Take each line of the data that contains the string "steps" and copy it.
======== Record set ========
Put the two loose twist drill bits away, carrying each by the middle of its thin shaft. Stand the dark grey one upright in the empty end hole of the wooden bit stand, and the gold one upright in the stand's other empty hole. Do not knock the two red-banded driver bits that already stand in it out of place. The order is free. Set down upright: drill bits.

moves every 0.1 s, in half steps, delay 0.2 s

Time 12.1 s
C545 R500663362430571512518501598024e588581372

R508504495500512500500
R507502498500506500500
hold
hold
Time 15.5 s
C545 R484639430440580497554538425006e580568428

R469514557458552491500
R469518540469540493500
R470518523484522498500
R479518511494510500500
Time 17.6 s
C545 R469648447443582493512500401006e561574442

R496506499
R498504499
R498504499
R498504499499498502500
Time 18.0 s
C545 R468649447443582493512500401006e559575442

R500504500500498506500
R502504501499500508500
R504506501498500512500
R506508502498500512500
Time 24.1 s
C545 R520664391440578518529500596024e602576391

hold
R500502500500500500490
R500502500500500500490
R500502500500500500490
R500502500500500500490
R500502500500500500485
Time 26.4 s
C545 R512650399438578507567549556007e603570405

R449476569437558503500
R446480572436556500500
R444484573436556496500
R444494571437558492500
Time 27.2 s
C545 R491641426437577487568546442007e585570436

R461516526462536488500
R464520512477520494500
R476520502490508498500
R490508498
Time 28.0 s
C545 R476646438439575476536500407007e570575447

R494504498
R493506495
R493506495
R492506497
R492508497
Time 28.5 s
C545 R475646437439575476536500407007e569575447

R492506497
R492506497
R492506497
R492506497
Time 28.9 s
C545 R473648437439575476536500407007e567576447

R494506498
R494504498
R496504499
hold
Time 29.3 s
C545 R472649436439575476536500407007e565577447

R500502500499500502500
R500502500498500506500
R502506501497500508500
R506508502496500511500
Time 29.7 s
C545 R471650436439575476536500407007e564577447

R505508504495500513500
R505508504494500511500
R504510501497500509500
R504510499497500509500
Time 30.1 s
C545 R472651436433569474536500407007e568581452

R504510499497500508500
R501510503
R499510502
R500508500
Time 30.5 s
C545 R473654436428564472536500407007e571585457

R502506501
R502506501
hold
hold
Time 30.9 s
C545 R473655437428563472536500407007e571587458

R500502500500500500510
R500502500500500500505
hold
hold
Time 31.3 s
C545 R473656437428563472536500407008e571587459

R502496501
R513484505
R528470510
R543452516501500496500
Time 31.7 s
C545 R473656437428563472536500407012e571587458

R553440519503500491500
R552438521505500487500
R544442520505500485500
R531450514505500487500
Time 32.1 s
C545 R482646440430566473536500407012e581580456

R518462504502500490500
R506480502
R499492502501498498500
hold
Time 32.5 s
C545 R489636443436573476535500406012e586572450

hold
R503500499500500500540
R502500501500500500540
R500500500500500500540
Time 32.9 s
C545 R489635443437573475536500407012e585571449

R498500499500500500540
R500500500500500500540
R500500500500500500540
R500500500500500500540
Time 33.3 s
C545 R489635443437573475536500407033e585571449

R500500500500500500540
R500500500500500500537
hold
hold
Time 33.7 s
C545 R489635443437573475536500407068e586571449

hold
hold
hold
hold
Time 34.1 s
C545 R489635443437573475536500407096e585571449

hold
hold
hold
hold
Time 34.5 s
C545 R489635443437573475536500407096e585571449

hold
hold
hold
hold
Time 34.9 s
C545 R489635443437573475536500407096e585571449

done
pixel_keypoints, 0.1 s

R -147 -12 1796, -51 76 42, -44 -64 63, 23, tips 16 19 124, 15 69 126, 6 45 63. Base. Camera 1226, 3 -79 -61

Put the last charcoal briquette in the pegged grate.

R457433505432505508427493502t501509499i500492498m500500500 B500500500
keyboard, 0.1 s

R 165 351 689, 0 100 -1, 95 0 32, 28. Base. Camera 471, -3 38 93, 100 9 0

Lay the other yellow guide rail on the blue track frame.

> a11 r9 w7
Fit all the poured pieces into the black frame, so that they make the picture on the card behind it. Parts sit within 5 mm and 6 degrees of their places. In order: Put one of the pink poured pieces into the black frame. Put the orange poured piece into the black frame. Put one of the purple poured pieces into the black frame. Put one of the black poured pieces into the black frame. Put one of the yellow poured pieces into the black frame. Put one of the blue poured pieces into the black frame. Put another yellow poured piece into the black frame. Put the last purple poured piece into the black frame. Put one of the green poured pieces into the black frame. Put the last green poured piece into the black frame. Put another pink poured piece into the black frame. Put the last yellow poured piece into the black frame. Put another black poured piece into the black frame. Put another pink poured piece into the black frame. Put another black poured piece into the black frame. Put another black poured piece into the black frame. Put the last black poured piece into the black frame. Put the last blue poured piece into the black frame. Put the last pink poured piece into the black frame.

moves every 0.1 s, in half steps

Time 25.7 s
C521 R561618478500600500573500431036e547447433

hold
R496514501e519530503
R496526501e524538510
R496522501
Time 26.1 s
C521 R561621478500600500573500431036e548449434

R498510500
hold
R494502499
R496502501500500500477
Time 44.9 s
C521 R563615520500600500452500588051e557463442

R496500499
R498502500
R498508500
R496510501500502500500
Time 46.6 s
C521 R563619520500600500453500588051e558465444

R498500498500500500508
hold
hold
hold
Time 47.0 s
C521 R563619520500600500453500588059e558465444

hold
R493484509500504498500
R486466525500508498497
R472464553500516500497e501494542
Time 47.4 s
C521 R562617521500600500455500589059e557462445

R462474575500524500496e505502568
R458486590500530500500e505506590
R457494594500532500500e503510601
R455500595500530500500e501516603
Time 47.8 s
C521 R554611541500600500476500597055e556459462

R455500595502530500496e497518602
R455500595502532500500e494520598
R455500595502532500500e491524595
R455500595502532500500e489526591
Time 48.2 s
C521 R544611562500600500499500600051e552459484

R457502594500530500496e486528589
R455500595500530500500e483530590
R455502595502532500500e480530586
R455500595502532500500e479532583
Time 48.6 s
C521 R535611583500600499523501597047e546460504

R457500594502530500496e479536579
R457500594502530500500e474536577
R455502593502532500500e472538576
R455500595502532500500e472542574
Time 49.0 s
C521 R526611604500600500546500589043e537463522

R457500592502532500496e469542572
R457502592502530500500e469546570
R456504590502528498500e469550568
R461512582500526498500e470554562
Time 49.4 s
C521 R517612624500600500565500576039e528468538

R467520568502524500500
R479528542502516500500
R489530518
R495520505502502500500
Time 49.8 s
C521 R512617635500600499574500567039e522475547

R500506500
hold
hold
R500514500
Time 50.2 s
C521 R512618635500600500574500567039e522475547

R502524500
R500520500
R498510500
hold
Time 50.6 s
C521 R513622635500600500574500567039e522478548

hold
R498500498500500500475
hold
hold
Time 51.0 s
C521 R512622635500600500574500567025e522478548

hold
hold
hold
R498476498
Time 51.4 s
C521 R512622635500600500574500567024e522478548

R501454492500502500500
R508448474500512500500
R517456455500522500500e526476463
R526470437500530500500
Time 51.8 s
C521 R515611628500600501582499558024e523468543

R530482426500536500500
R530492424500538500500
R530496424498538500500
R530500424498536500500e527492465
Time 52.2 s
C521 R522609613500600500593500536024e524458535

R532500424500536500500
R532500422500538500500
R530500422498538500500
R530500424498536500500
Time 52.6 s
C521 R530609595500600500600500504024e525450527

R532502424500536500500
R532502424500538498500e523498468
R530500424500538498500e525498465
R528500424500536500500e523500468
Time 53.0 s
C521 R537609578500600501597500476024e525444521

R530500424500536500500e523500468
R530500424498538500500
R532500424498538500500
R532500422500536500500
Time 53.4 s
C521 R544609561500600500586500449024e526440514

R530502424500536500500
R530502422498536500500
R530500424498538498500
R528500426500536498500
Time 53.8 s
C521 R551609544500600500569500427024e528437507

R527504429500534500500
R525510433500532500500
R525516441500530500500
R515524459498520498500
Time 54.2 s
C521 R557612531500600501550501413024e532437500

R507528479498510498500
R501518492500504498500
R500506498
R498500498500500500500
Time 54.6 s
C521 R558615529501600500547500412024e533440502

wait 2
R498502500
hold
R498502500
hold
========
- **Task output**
moves every 0.1 s, in half steps, delay 0.2 s
moves every 0.1 s, in half steps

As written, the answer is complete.